Diversity of thought is particularly important to them in an industry where "all providers tend to look and sound the same and say the same things, and be from similar backgrounds."
Tackling HNW advice gap
Since launch Six Degrees has already grown faster than anticipated and is halfway along its goal for this year when it comes to client base.
It was partly set up to tackle what the pair identified as an advice gap for HNW investors, those with more than £3mn to invest, which are its target clients.
Saiman says: "For high net worth individuals, so those with more than 3mn pounds of investable assets, their first conversations typically take place with the big banks. And banks are good at lots of different things but at the end of the day they are utilities, and the conversation around wealth management tends to become very product focused.
"And so high net worth clients are immediately disadvantaged, because they go into this environment and they think that the wealth conversation is an investment conversation."
Waller explains this means the sense of purpose, which tends to be so prevalent in the businesses those HNW individuals set up and run, tends to get lost when the business is sold and the wealth created.

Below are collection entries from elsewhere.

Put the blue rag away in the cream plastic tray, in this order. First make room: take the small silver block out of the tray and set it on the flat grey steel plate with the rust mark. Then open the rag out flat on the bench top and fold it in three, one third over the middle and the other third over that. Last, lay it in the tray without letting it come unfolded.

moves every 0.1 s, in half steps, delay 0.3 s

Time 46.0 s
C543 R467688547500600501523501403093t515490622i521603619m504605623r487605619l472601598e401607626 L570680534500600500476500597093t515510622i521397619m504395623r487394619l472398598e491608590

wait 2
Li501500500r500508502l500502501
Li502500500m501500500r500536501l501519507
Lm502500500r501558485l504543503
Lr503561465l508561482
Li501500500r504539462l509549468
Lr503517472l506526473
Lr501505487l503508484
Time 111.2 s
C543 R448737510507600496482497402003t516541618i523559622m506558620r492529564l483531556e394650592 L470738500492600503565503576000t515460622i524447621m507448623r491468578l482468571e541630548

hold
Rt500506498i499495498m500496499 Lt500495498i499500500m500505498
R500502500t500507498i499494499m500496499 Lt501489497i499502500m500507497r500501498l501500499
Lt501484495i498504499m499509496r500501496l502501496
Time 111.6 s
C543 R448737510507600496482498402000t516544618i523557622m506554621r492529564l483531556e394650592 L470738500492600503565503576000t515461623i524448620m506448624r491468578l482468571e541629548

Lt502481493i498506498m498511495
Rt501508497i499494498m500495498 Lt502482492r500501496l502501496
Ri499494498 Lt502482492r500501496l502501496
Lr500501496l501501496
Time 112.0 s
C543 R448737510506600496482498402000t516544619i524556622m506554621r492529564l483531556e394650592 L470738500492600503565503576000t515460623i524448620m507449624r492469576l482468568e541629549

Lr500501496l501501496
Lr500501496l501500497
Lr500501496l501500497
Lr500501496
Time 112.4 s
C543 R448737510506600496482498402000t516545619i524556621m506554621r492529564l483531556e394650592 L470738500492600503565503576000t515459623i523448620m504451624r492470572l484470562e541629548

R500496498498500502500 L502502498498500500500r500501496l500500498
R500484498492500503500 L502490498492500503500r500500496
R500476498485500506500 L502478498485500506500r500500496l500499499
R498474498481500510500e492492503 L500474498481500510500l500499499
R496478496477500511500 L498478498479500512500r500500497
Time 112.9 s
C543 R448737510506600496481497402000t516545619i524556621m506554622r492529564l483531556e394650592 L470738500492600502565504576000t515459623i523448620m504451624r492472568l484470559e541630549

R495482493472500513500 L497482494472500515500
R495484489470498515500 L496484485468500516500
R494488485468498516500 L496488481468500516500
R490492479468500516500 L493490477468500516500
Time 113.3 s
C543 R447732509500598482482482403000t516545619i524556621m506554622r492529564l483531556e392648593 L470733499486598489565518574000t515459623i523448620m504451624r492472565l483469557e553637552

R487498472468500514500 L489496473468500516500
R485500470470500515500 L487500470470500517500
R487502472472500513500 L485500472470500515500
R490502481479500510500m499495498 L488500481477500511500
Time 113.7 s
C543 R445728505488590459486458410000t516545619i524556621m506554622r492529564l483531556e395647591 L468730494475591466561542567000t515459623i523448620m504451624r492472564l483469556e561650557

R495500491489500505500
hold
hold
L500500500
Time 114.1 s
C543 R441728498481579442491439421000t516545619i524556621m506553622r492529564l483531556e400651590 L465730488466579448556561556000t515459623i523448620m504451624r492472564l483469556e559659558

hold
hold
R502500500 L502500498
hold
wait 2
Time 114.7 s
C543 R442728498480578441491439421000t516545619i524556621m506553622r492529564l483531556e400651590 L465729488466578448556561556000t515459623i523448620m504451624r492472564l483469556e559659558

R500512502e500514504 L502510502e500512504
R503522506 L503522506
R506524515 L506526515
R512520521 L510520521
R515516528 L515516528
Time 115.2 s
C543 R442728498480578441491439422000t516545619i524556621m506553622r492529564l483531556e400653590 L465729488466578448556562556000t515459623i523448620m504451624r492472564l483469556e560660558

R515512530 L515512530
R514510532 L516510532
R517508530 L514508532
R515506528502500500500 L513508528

She says: "Most of these individuals have had a purpose driving a business. There's values and a culture in that business that they have typically bred and created.
"And so what then happens is a liquidation event takes place and that purpose loses its way in the conversation."
It is exactly this gap which Six Degrees is trying to bridge.
Saiman adds: "It is a solution at the end of a long process of discovery and understanding.
"And we are aiming to influence the industry towards this way of thinking, because we think there's no other way to do it."